The Mahabharata has, all of it, been translated, but not necessarily well. Buitenen took it on for the University of Chicago Press; but he died. I have read the three complete volumes that he did, taking me through book 5, the book just shy of the one that contains the Bhagavad Gita. Chicago claims that it is going on, but it is taking its time. Meanwhile The Clay Sanskrit Library has picked up the challenge. I have the first volume of book 6 containing the Bhagavad Gita and am awaiting the publishing of the second volume in August. In the Buitenen translation it is readable and glorious.
I first saw the Buitenen translation when Borders first came to Hawaii in Waikele and was good. It took me until this year actually to try to read it, and I was into in a snap.

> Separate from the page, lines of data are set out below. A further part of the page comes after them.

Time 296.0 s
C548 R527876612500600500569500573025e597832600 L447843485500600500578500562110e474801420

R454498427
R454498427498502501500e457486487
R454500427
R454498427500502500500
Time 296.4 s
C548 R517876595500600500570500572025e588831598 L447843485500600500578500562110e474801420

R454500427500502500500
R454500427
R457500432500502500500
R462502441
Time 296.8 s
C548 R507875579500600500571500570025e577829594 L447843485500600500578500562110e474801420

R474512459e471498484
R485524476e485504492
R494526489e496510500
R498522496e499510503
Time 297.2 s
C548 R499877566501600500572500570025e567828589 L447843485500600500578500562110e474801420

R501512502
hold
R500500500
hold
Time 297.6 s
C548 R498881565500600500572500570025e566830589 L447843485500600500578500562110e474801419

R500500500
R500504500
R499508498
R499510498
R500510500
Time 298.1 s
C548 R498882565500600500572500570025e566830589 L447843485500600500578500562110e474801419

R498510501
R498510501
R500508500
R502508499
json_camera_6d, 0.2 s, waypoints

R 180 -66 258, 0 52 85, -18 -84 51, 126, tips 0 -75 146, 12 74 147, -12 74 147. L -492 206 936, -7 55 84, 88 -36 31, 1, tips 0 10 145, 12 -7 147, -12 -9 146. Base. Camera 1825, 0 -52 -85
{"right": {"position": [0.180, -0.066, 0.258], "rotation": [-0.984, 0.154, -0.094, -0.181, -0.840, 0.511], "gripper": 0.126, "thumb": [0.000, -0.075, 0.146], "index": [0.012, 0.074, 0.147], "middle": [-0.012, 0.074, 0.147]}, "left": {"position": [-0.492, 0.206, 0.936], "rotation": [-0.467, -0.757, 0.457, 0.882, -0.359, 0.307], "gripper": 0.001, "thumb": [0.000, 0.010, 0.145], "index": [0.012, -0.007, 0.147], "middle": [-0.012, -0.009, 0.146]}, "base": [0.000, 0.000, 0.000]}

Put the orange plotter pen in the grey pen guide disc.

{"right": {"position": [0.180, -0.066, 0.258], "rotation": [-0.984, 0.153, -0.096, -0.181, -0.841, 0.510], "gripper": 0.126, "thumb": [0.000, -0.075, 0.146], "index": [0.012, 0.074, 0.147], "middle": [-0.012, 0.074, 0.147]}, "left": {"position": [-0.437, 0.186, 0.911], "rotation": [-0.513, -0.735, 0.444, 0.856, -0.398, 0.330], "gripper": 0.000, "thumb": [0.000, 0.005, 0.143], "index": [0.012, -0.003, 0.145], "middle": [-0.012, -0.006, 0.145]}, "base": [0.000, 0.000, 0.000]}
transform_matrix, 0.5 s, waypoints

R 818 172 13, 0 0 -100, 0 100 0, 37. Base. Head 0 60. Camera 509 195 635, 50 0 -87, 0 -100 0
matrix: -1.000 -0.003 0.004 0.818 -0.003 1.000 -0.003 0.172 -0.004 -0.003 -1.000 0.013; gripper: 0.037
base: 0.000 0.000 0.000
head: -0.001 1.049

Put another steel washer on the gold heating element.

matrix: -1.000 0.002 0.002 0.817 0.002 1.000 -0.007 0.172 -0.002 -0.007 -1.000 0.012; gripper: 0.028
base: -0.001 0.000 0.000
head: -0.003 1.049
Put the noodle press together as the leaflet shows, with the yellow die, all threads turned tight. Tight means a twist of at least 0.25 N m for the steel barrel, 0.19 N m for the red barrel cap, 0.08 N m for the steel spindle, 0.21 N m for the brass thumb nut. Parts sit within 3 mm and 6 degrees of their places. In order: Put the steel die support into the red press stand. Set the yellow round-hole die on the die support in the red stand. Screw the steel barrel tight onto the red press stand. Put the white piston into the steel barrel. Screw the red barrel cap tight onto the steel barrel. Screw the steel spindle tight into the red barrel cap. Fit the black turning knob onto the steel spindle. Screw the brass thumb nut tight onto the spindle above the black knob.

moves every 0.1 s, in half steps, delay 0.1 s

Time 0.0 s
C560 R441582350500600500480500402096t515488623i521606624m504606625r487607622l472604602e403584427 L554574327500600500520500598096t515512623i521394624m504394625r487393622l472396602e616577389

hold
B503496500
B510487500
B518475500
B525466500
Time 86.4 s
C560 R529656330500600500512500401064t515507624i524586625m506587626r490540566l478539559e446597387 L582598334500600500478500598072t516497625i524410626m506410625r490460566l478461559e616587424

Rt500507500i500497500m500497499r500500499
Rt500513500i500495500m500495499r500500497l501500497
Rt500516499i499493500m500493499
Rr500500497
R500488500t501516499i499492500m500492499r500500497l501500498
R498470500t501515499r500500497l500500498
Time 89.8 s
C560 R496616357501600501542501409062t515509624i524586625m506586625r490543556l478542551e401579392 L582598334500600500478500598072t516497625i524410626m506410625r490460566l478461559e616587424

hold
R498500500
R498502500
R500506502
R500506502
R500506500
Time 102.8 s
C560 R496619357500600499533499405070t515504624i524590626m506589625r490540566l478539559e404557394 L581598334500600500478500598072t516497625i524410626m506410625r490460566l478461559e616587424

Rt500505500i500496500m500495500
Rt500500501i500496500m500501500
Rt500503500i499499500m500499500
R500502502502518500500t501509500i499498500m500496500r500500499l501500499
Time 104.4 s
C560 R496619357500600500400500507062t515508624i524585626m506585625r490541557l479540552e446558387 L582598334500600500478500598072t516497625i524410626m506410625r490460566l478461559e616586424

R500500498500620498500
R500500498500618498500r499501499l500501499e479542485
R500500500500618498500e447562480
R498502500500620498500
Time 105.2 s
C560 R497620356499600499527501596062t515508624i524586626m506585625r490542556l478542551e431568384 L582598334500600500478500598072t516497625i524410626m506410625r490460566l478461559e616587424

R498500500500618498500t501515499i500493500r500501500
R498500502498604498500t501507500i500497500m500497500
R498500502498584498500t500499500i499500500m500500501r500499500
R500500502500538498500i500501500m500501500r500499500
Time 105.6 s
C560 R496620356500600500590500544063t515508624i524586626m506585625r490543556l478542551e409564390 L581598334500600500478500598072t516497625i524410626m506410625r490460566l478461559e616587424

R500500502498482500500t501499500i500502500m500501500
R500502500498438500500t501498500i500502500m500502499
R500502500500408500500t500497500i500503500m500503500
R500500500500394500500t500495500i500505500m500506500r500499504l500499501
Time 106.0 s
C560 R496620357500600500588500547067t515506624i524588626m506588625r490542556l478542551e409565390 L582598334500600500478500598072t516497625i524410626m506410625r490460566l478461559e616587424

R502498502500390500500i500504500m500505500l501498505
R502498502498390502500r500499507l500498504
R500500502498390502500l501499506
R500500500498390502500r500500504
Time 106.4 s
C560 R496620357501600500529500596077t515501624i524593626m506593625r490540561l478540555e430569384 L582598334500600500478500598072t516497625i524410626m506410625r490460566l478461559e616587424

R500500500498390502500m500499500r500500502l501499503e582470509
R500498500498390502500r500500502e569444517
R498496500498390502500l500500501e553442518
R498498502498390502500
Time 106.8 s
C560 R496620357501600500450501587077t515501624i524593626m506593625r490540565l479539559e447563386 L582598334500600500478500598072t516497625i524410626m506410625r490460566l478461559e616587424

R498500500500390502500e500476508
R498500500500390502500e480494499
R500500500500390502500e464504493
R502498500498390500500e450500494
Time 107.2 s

This library which you find interesting is the remnant of a wish list. My wish list is now mostly on the Barnes and Noble web site, so this list will fade away after awhile. I'm keeping the mask, however, for talking about Hawaii, Alcoholics Anonymous, and other things that it might be better not to have tied to my real name.
Best regards,
Specto
door Dubito op 2:01 am (EST) om Jul 17, 2009
I'm consumed with wonder that you would find my library interesting. While I love it much too much, my reading defines my wide and shallow nature. If I had unlimited money, I would order Black Athena now. When would I read it? - probably no time soon. At any rate, I look forward to reading what you have to say here.